SPE-LC-MS/MS Method for the Determination of Nicotine, Cotinine, and Trans-3-hydroxycotinine in Urine

Significance of the Topic

Accurate measurement of nicotine and its primary metabolites cotinine and trans-3-hydroxycotinine in urine is essential for clinical toxicology, smoking cessation monitoring, exposure assessment and pharmaceutical research.
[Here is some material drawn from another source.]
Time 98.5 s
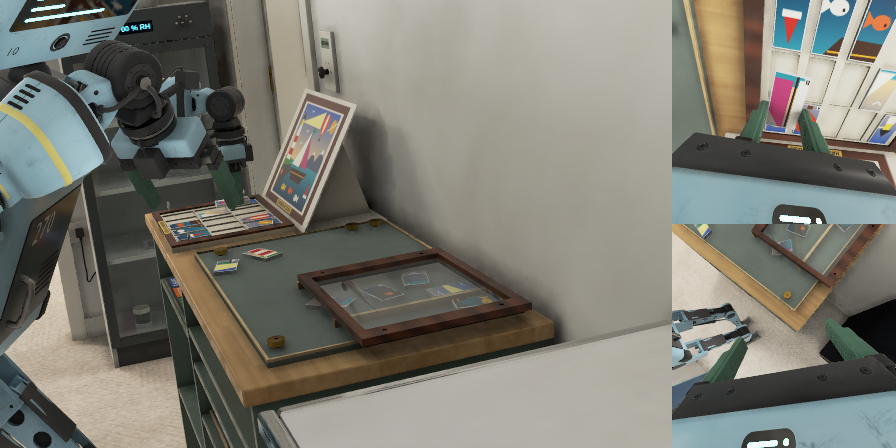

High-throughput, sensitive and reproducible methods enable laboratories to process large sample batches with confidence in data quality and consistency.
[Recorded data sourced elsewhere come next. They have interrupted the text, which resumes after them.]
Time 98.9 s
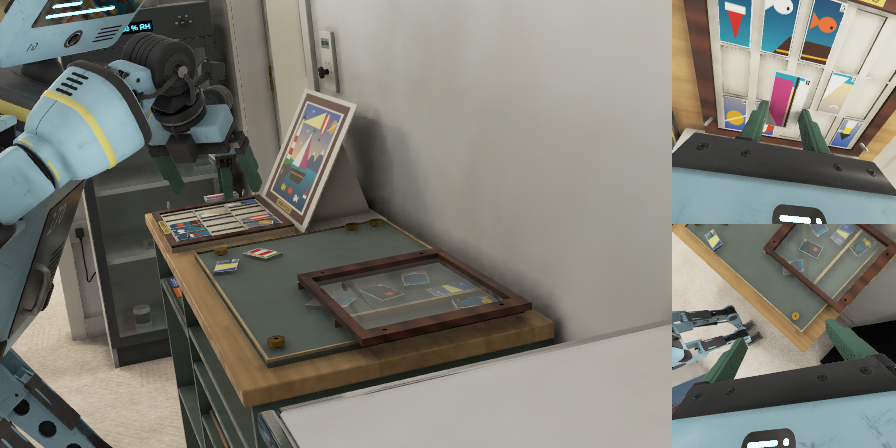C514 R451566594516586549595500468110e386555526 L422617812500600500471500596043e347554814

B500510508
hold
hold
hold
Objectives and Study Overview

This application note presents the development and validation of a solid phase extraction liquid chromatography tandem mass spectrometry method for quantifying nicotine, cotinine and trans-3-hydroxycotinine in human urine. The goals were to streamline sample cleanup, achieve rapid chromatographic separation and demonstrate robust analytical performance across a broad dynamic range.

Methodology

Sample pretreatment involved spiking blank urine with analyte standards and a deuterated internal standard, followed by centrifugation. Solid phase extraction was performed on SOLA CX cartridges under a conditioning, loading, washing and elution protocol. The dried extracts were reconstituted in aqueous methanol and injected onto a UHPLC system. Chromatographic separation used a C18 column with a methanol–ammonia gradient delivering complete elution within three minutes. Detection employed positive mode heated electrospray ionization and selective reaction monitoring transitions for each analyte and internal standard.

Used Instrumentation

• Sample concentrator and 96 well plate vacuum manifold for SPE processing
• Thermo Scientific Accela 600 pump coupled to a Syncronis C18 1.7 µm 50 x 2.1 mm analytical column with guard
• Thermo Scientific TSQ Vantage triple quadrupole mass spectrometer with HESI source
• Thermo Scientific LCQUAN software for data processing

Main Results and Discussion

Calibration curves were linear over 1–1000 ng/mL for nicotine and cotinine, and 10–1000 ng/mL for trans-3-hydroxycotinine with correlation coefficients above 0.999. Limits of quantitation ranged from 1 to 10 ng/mL. Intra- and inter-day precision at three QC levels showed relative standard deviations below 9.0 percent. Mean accuracy based on relative error was within ±15 percent (±20 percent at the LLOQ). Extraction recoveries exceeded 79 percent for all compounds. Chromatograms demonstrated sharp peaks and no significant matrix interferences.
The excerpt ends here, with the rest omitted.